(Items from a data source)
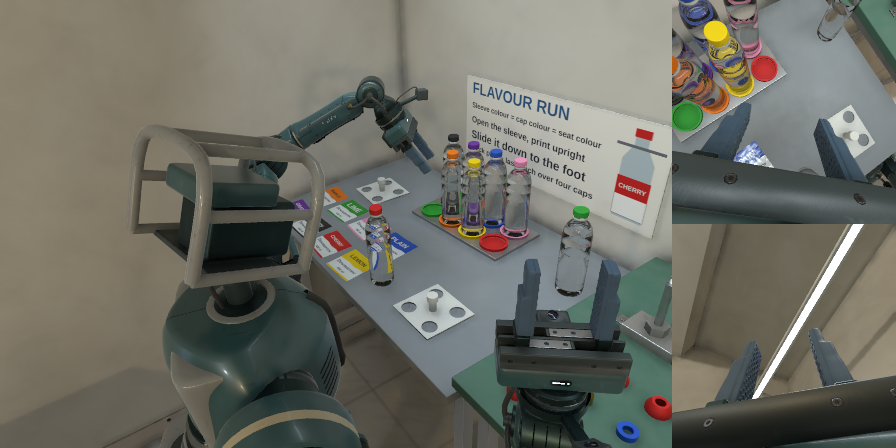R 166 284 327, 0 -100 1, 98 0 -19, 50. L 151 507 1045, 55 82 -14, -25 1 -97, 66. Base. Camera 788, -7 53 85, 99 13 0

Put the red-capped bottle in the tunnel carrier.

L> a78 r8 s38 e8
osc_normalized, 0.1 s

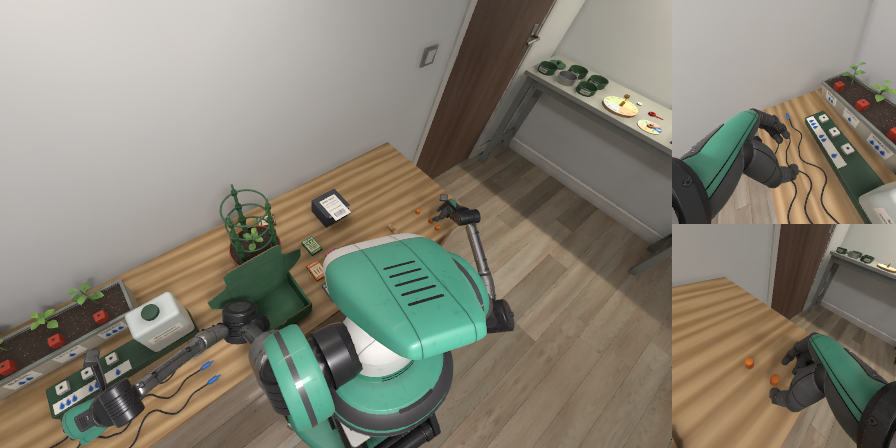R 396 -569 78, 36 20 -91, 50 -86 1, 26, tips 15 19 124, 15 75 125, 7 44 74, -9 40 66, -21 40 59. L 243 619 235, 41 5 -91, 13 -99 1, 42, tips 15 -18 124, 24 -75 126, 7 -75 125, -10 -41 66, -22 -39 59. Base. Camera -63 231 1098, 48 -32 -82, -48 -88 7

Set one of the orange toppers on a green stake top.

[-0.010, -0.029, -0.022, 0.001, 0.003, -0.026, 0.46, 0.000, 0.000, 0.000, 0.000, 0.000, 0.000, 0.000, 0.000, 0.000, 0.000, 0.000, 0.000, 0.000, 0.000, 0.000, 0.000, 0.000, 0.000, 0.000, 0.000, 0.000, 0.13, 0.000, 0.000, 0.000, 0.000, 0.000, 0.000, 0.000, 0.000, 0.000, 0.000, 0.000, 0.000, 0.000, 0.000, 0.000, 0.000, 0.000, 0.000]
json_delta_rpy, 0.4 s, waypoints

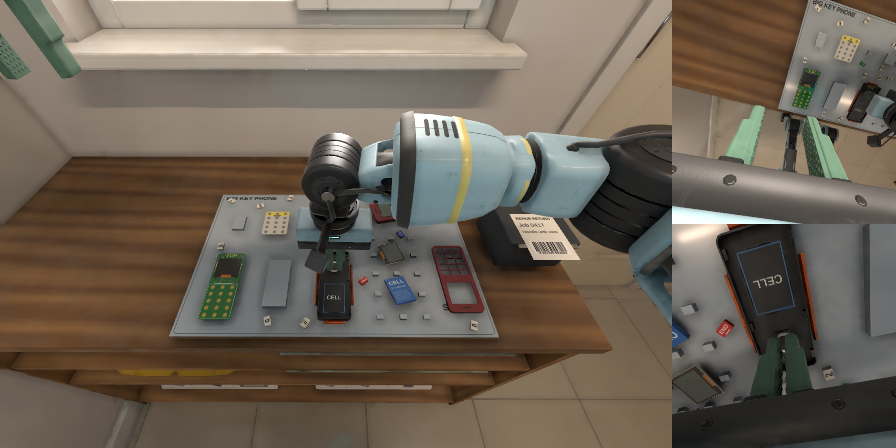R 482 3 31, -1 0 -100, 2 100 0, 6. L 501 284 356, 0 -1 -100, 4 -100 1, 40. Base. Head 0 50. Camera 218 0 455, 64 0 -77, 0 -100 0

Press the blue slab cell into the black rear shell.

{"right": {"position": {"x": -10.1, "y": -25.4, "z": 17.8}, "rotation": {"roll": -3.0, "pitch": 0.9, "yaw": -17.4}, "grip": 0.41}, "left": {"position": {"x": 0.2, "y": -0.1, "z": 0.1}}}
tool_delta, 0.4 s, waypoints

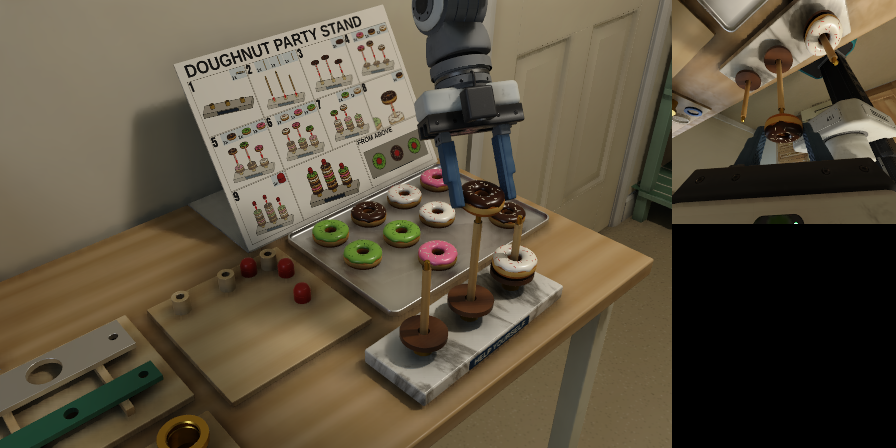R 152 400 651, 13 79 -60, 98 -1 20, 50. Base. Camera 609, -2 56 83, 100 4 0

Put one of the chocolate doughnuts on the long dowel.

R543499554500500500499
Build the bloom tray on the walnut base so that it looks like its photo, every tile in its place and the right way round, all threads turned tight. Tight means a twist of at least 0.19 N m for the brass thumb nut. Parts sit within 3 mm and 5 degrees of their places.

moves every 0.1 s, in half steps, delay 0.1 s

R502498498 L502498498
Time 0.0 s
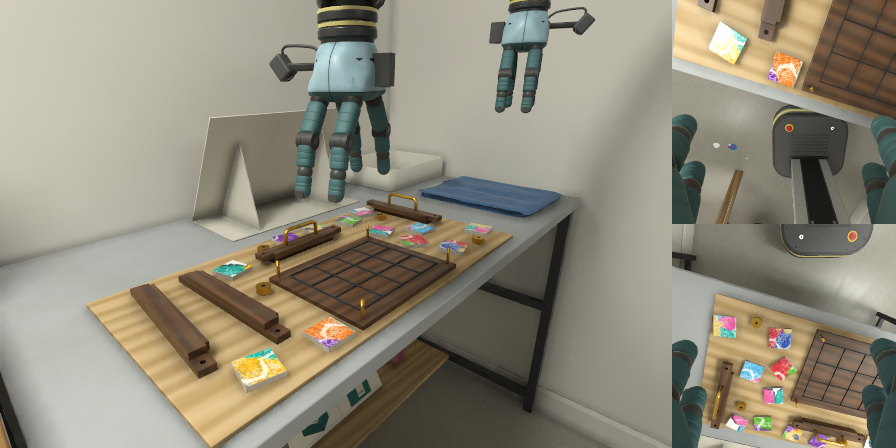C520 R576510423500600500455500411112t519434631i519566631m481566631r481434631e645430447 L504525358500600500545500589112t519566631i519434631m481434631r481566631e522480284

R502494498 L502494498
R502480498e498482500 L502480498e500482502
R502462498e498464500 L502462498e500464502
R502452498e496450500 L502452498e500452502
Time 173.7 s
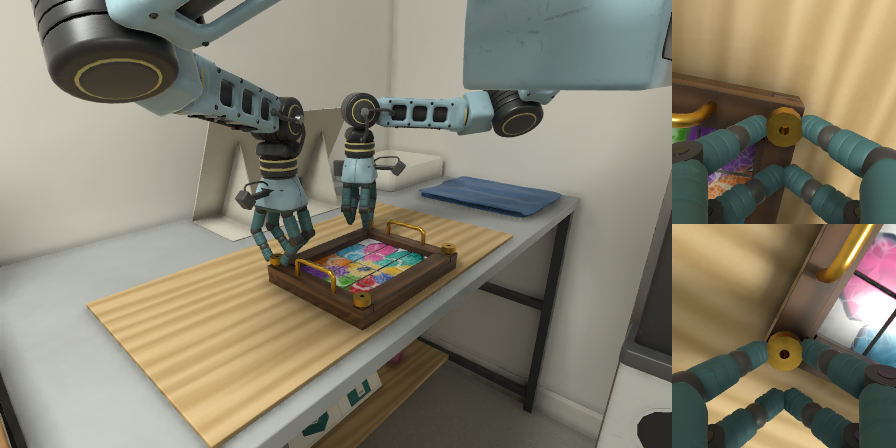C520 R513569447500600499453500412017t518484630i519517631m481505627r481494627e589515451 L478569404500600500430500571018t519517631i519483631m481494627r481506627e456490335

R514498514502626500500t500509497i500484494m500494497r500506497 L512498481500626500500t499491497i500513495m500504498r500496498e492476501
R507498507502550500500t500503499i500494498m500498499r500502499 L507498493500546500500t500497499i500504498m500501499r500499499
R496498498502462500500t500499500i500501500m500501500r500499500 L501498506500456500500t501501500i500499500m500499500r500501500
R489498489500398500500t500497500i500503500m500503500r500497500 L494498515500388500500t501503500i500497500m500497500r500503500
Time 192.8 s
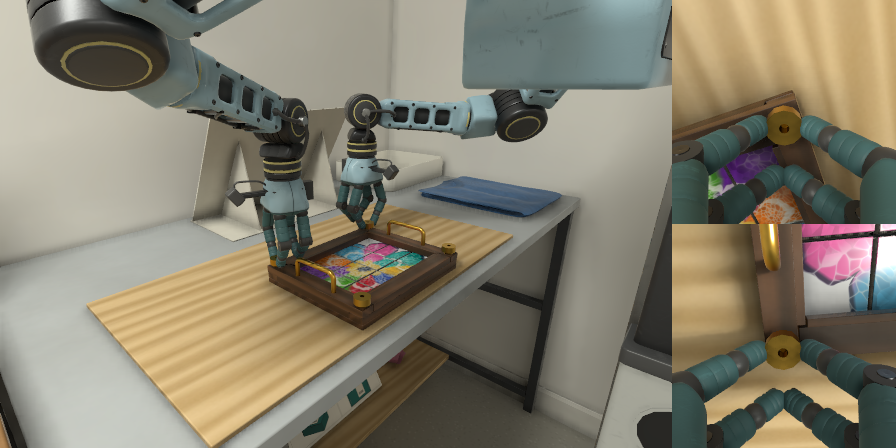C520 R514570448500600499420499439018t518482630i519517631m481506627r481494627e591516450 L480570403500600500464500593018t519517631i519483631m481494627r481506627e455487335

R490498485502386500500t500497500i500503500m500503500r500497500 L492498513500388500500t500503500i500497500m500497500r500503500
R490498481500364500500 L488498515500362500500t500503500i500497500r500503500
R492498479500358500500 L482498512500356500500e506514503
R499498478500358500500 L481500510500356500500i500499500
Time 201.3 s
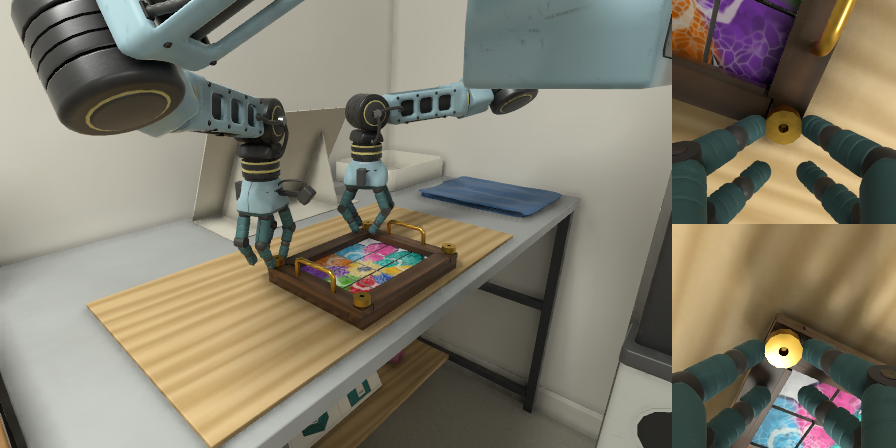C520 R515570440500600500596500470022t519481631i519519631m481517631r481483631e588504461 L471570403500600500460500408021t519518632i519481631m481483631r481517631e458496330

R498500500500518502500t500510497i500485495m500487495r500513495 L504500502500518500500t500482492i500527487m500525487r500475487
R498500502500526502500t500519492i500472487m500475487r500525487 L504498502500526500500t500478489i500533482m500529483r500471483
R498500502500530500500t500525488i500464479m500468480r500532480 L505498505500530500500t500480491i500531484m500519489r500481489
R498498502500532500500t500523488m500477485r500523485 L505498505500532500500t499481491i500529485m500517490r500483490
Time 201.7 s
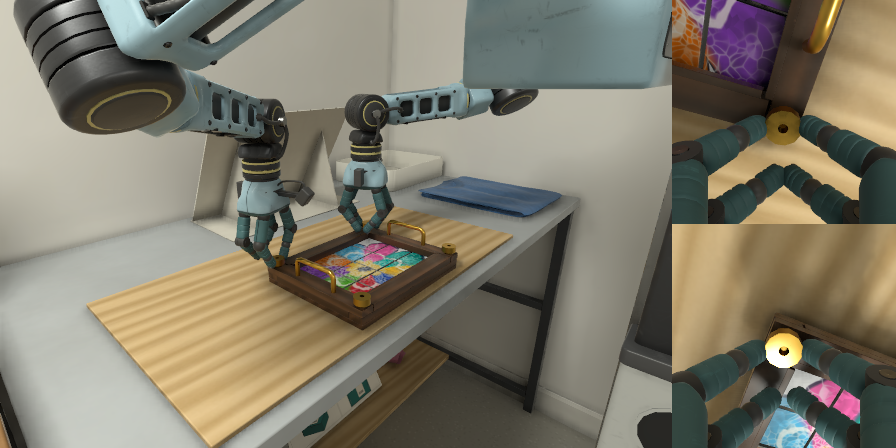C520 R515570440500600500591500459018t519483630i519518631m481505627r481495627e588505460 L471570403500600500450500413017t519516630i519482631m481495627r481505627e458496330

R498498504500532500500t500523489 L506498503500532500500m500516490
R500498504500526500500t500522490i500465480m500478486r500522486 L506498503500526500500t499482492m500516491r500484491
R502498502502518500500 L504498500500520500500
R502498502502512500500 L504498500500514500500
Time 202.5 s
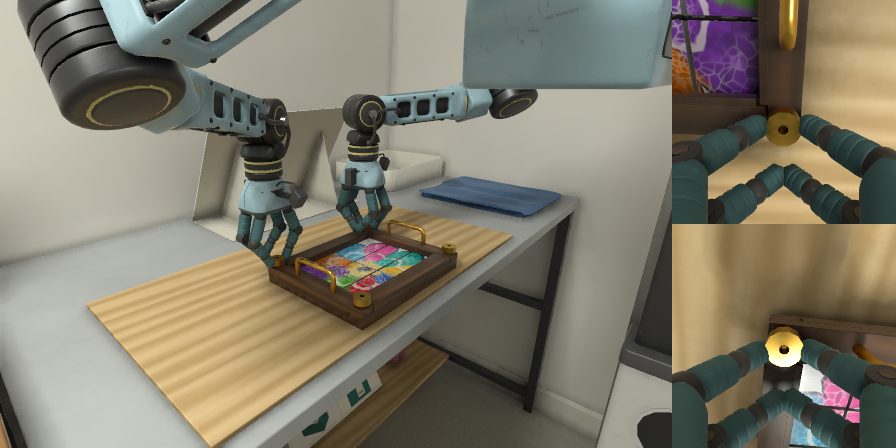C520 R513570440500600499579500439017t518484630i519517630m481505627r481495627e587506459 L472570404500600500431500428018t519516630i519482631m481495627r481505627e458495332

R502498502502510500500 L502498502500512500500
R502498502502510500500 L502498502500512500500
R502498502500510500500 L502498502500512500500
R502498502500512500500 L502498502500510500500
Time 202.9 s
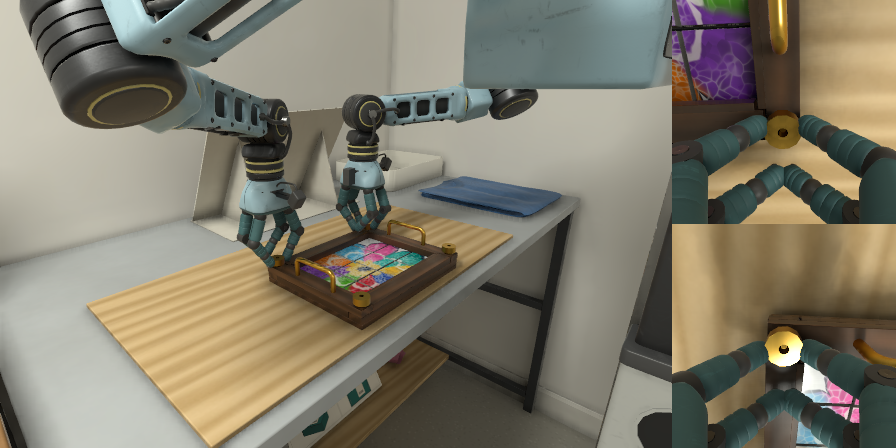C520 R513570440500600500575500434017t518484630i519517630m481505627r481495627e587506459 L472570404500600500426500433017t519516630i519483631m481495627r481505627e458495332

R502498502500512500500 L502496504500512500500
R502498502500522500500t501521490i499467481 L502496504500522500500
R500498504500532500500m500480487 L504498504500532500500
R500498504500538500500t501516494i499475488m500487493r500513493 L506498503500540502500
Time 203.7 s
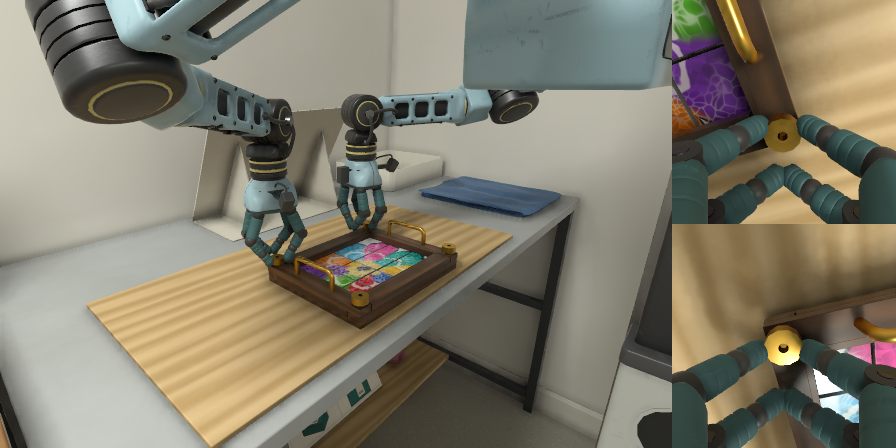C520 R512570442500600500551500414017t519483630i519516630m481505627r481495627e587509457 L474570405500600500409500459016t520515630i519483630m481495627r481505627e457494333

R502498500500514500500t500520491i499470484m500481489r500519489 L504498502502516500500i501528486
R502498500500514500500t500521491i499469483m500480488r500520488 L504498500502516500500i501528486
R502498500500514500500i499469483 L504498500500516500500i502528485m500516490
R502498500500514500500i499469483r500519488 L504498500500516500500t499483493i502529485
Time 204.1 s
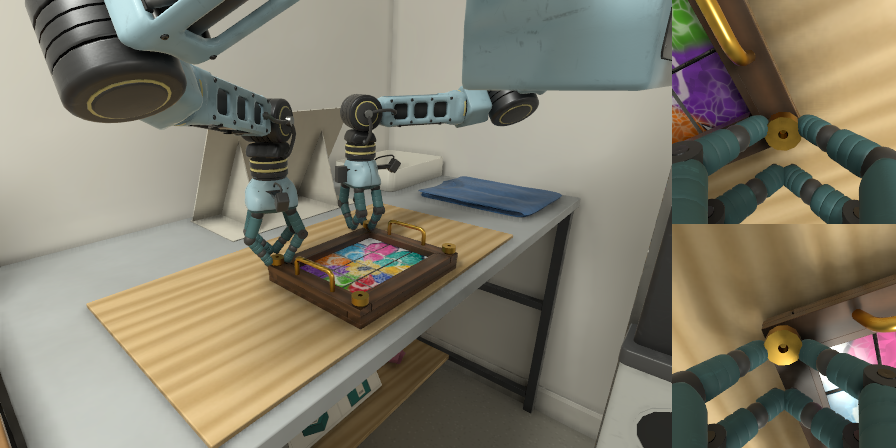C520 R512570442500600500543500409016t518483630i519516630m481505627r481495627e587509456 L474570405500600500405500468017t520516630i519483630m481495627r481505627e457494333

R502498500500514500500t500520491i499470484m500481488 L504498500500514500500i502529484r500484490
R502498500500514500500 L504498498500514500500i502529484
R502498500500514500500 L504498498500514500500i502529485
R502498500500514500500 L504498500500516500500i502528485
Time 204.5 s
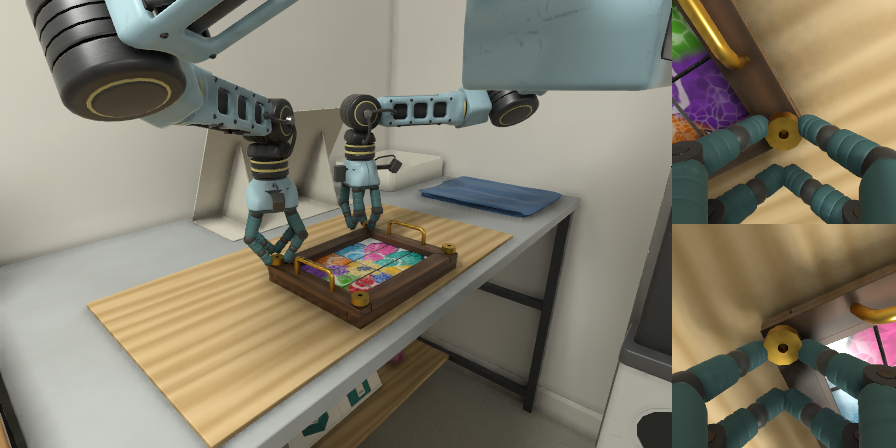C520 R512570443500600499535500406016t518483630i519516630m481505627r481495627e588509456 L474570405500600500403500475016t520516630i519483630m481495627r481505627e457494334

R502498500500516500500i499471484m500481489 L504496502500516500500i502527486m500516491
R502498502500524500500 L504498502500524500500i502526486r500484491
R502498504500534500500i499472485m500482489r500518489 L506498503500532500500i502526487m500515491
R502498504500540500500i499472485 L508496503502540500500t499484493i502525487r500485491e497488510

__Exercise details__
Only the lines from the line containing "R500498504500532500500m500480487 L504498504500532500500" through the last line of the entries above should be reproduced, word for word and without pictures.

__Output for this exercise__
R500498504500532500500m500480487 L504498504500532500500
R500498504500538500500t501516494i499475488m500487493r500513493 L506498503500540502500
Time 203.7 s
C520 R512570442500600500551500414017t519483630i519516630m481505627r481495627e587509457 L474570405500600500409500459016t520515630i519483630m481495627r481505627e457494333

R502498500500514500500t500520491i499470484m500481489r500519489 L504498502502516500500i501528486
R502498500500514500500t500521491i499469483m500480488r500520488 L504498500502516500500i501528486
R502498500500514500500i499469483 L504498500500516500500i502528485m500516490
R502498500500514500500i499469483r500519488 L504498500500516500500t499483493i502529485
Time 204.1 s
C520 R512570442500600500543500409016t518483630i519516630m481505627r481495627e587509456 L474570405500600500405500468017t520516630i519483630m481495627r481505627e457494333

R502498500500514500500t500520491i499470484m500481488 L504498500500514500500i502529484r500484490
R502498500500514500500 L504498498500514500500i502529484
R502498500500514500500 L504498498500514500500i502529485
R502498500500514500500 L504498500500516500500i502528485
Time 204.5 s
C520 R512570443500600499535500406016t518483630i519516630m481505627r481495627e588509456 L474570405500600500403500475016t520516630i519483630m481495627r481505627e457494334

R502498500500516500500i499471484m500481489 L504496502500516500500i502527486m500516491
R502498502500524500500 L504498502500524500500i502526486r500484491
R502498504500534500500i499472485m500482489r500518489 L506498503500532500500i502526487m500515491
R502498504500540500500i499472485 L508496503502540500500t499484493i502525487r500485491e497488510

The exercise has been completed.